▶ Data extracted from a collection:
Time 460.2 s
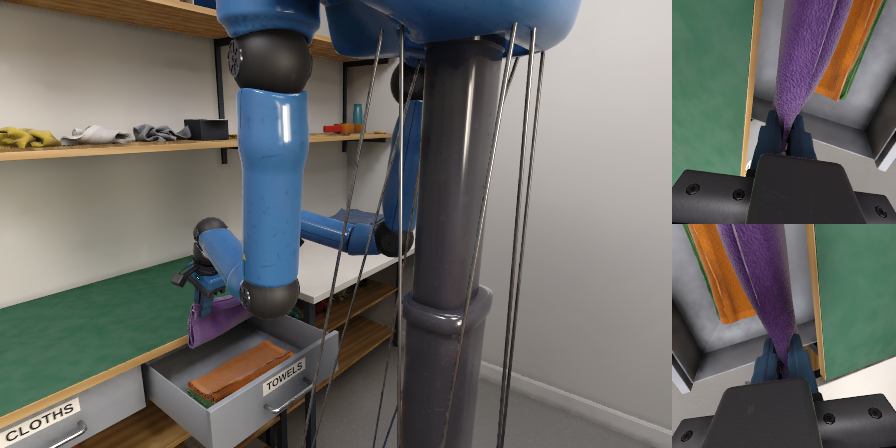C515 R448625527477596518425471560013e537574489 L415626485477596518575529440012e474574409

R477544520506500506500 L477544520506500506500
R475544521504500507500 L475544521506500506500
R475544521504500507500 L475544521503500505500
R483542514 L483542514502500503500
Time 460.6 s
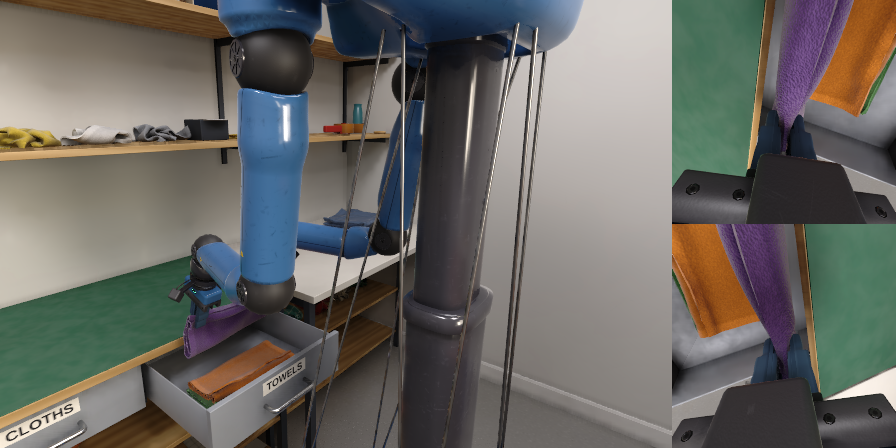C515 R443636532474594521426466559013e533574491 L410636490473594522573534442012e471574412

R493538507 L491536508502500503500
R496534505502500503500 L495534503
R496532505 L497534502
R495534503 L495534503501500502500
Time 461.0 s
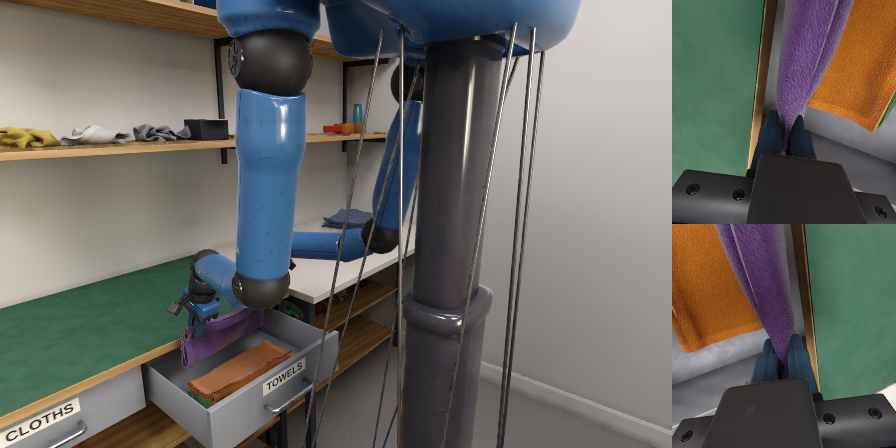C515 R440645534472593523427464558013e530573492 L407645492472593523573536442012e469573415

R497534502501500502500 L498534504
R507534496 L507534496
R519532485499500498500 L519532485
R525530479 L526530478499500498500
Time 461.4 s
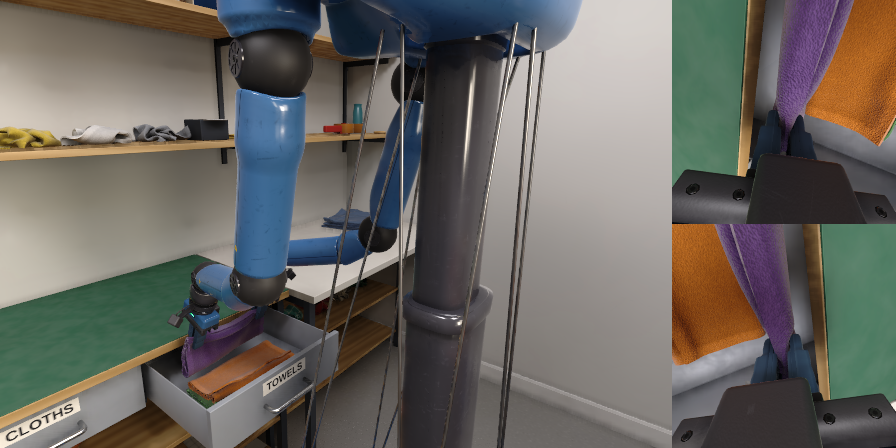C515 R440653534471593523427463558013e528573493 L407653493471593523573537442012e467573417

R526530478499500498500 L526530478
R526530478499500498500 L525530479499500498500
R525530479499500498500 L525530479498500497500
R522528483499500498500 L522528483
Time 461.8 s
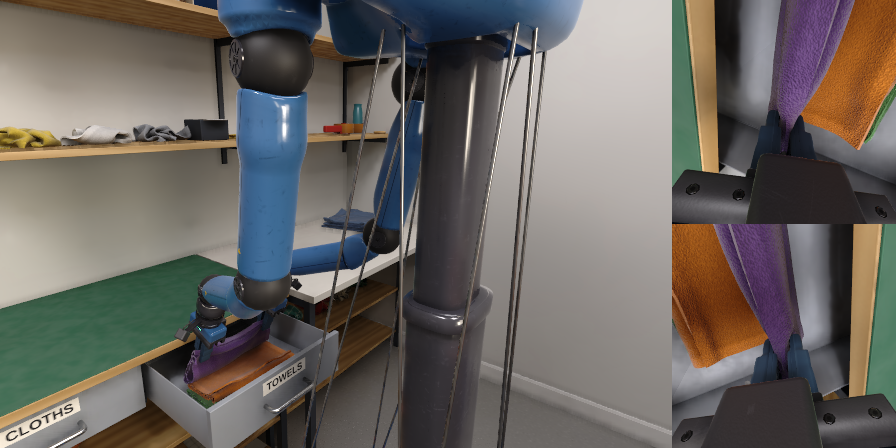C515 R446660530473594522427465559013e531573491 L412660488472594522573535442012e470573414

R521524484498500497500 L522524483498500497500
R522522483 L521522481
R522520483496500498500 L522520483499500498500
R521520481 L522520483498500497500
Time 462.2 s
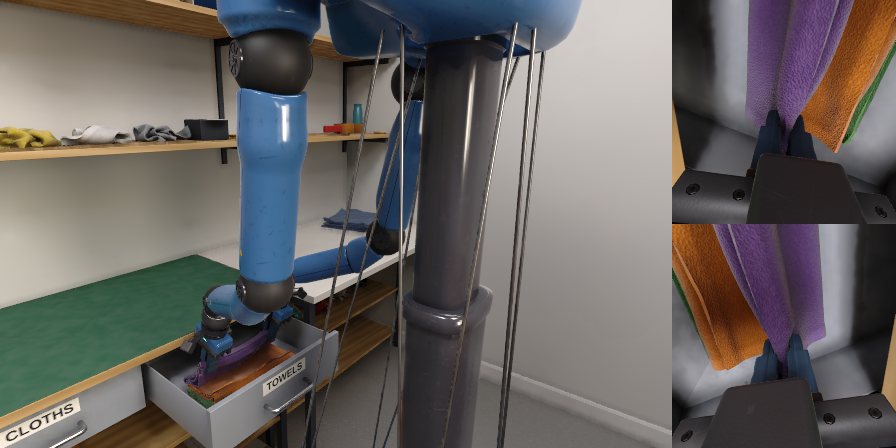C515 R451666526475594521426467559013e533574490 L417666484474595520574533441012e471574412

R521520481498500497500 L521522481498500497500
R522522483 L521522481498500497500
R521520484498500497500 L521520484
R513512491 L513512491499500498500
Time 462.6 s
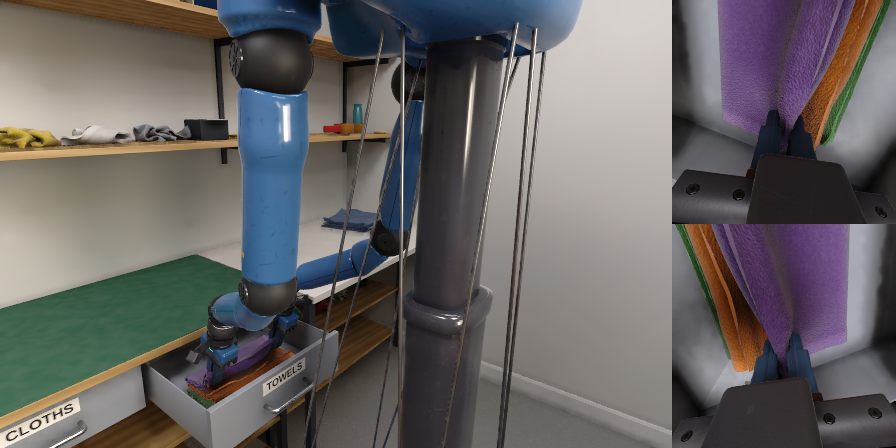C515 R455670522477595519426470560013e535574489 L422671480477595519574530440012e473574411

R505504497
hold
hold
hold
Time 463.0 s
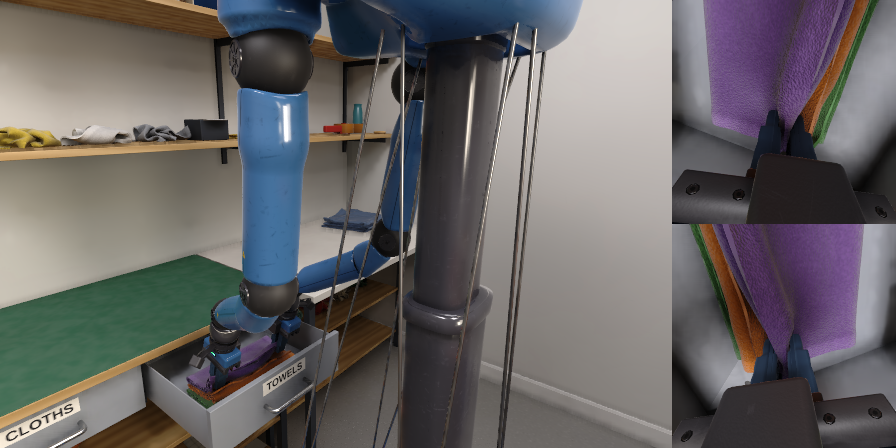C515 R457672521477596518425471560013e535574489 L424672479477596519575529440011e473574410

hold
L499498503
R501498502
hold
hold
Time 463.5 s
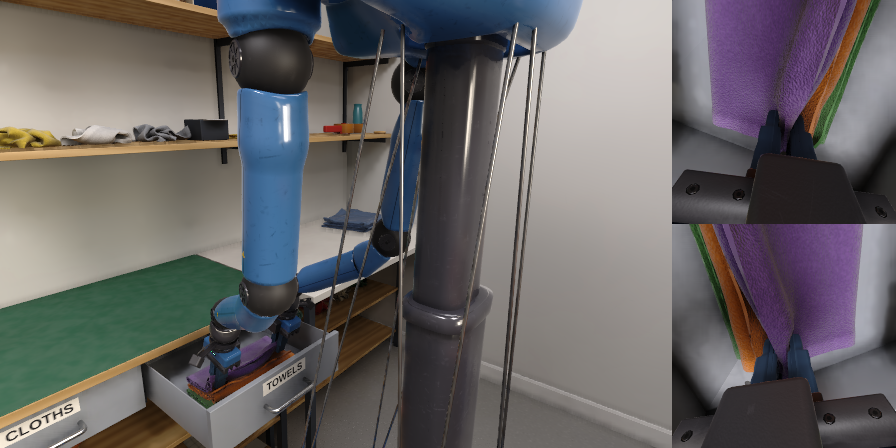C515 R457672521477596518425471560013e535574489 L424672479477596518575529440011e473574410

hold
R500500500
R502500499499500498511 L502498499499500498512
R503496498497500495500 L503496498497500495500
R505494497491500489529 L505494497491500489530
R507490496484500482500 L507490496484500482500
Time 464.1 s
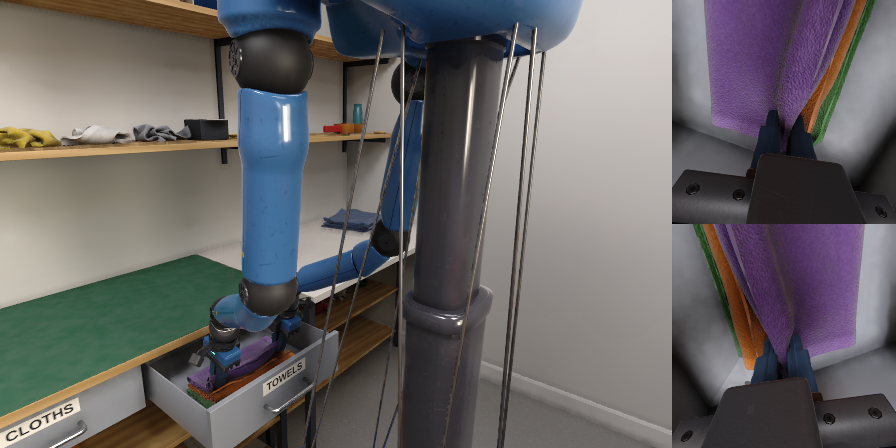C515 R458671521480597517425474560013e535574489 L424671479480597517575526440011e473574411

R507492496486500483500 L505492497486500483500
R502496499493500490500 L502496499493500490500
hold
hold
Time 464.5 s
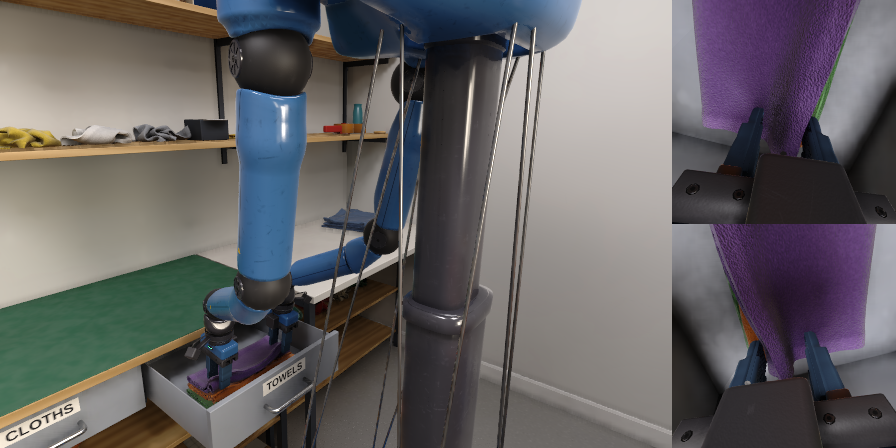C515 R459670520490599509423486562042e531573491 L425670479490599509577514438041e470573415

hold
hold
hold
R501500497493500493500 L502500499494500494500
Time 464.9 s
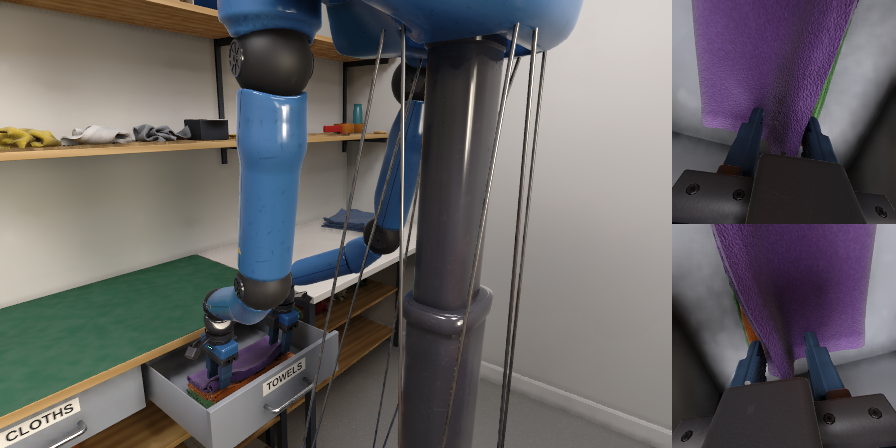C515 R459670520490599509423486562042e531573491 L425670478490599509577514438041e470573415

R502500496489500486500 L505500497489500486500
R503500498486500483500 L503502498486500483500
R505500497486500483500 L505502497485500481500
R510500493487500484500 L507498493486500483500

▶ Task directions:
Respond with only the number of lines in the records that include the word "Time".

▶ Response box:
12